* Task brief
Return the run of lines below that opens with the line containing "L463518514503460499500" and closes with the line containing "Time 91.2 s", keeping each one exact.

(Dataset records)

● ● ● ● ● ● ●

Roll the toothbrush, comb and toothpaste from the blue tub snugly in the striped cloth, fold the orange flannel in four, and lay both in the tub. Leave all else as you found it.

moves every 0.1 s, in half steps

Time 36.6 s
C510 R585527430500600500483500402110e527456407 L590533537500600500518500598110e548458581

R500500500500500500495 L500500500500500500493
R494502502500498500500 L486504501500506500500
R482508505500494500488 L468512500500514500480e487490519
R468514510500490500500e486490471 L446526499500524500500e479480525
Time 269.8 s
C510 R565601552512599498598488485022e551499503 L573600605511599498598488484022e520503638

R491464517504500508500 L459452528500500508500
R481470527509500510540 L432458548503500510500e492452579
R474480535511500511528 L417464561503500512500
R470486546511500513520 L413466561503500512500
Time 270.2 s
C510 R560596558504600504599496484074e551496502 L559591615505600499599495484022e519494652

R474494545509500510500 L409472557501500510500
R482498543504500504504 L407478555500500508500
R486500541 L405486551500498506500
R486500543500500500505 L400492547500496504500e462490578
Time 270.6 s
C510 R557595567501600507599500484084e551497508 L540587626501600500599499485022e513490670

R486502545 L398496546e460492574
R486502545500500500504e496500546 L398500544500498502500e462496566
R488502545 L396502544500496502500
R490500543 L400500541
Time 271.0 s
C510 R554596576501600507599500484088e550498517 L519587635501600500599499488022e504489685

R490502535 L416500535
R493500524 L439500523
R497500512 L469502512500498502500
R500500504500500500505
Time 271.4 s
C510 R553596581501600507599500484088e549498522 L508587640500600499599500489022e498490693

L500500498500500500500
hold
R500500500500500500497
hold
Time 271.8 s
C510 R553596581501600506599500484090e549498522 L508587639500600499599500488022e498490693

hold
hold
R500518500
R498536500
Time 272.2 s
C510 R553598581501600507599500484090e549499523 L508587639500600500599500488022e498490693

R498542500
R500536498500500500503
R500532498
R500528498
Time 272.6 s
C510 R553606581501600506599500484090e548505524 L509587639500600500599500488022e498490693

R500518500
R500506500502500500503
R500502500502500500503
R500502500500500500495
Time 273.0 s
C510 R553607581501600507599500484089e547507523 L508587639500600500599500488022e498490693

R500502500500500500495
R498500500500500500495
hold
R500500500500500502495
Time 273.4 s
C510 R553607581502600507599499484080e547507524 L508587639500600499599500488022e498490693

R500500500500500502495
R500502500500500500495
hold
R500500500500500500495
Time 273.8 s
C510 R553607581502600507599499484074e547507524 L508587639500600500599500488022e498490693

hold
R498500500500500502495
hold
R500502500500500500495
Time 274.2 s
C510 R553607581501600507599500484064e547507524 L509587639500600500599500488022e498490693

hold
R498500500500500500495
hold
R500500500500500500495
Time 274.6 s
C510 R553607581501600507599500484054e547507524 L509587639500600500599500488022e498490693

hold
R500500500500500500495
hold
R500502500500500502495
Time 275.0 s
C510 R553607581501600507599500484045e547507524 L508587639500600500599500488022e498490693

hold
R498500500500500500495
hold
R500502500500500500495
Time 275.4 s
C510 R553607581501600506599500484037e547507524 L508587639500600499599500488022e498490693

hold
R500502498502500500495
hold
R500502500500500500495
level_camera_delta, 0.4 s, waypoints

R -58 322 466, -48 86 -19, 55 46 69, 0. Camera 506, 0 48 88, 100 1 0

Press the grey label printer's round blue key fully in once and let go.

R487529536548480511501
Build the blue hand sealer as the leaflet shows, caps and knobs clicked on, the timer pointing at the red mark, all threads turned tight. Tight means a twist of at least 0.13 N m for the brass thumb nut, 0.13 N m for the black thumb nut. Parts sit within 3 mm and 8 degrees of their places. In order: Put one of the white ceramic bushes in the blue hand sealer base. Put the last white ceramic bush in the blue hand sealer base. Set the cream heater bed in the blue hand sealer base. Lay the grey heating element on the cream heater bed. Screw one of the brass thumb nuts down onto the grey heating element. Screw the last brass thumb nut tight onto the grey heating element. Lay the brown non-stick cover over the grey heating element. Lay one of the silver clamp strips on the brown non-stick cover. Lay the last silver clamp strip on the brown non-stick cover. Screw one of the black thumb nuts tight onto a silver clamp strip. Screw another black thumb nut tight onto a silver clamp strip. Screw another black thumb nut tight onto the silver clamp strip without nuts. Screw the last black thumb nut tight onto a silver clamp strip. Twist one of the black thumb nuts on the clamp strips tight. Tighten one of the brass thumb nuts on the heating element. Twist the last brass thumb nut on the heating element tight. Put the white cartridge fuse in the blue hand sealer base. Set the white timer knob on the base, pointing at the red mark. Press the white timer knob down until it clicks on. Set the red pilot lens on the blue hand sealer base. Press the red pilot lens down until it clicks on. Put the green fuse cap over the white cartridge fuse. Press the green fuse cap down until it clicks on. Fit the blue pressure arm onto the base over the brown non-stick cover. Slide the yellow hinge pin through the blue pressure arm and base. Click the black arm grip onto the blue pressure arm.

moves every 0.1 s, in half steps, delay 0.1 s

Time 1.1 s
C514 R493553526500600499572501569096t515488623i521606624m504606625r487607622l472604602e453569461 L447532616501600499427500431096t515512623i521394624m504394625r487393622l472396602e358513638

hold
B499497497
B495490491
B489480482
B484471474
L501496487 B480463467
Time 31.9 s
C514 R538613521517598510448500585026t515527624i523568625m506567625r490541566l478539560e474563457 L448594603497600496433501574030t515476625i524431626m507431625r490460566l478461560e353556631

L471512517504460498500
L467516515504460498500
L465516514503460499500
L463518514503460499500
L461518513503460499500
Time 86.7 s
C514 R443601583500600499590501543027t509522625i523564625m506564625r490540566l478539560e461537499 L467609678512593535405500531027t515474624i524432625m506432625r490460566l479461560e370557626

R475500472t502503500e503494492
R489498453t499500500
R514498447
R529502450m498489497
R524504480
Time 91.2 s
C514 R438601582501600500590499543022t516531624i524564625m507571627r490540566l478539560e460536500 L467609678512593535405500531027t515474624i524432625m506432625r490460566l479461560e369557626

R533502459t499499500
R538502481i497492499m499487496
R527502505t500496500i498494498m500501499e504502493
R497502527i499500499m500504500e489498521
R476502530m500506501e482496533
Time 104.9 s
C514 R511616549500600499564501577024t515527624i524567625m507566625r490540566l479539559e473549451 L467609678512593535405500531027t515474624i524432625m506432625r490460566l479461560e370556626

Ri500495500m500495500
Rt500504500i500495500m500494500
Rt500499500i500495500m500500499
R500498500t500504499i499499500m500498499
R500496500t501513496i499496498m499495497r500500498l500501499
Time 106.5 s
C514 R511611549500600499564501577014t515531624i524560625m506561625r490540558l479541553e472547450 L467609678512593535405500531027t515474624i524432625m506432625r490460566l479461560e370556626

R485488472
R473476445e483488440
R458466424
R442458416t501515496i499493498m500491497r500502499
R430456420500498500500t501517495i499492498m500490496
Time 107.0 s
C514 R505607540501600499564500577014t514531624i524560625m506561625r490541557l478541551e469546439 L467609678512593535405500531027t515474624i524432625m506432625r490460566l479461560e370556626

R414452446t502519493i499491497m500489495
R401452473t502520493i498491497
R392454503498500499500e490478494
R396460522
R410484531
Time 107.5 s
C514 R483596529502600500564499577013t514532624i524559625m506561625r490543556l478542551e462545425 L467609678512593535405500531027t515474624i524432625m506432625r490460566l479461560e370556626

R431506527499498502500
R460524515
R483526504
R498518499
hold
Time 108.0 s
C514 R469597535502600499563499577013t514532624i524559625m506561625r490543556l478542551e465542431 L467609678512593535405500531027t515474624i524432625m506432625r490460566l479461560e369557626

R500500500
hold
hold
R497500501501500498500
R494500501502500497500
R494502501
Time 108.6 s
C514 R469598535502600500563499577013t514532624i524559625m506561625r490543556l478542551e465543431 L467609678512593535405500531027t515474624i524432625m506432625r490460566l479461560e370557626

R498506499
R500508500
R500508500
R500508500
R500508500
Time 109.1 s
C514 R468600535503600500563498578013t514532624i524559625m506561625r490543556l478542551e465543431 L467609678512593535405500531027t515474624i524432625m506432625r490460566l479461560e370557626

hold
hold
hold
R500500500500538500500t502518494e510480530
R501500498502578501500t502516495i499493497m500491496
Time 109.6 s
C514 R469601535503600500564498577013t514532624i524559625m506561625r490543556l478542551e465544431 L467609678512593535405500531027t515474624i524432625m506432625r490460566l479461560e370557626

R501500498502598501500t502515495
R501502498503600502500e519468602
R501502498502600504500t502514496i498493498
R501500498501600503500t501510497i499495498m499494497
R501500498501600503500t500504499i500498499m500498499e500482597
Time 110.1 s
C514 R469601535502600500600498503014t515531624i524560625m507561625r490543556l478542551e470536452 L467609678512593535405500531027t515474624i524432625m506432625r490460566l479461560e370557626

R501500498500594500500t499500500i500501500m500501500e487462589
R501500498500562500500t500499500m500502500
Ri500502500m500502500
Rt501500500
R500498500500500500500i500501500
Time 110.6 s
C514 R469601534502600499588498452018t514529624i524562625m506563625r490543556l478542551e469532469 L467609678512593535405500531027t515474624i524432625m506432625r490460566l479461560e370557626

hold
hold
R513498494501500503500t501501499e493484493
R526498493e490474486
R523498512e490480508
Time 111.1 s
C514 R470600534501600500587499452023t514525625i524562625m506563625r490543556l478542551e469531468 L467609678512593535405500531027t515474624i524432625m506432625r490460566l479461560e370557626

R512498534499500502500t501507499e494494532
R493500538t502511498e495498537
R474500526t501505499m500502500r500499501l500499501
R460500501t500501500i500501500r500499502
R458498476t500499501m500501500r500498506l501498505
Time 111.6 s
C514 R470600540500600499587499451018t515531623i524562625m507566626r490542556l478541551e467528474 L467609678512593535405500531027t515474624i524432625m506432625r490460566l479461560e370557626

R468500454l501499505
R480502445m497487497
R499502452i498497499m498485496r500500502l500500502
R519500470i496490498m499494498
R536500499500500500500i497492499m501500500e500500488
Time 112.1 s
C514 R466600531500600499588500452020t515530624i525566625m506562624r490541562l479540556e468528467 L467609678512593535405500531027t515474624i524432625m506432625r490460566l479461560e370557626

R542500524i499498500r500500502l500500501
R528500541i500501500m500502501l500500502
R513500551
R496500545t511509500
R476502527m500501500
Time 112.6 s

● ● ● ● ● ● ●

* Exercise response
L463518514503460499500
L461518513503460499500
Time 86.7 s
C514 R443601583500600499590501543027t509522625i523564625m506564625r490540566l478539560e461537499 L467609678512593535405500531027t515474624i524432625m506432625r490460566l479461560e370557626

R475500472t502503500e503494492
R489498453t499500500
R514498447
R529502450m498489497
R524504480
Time 91.2 s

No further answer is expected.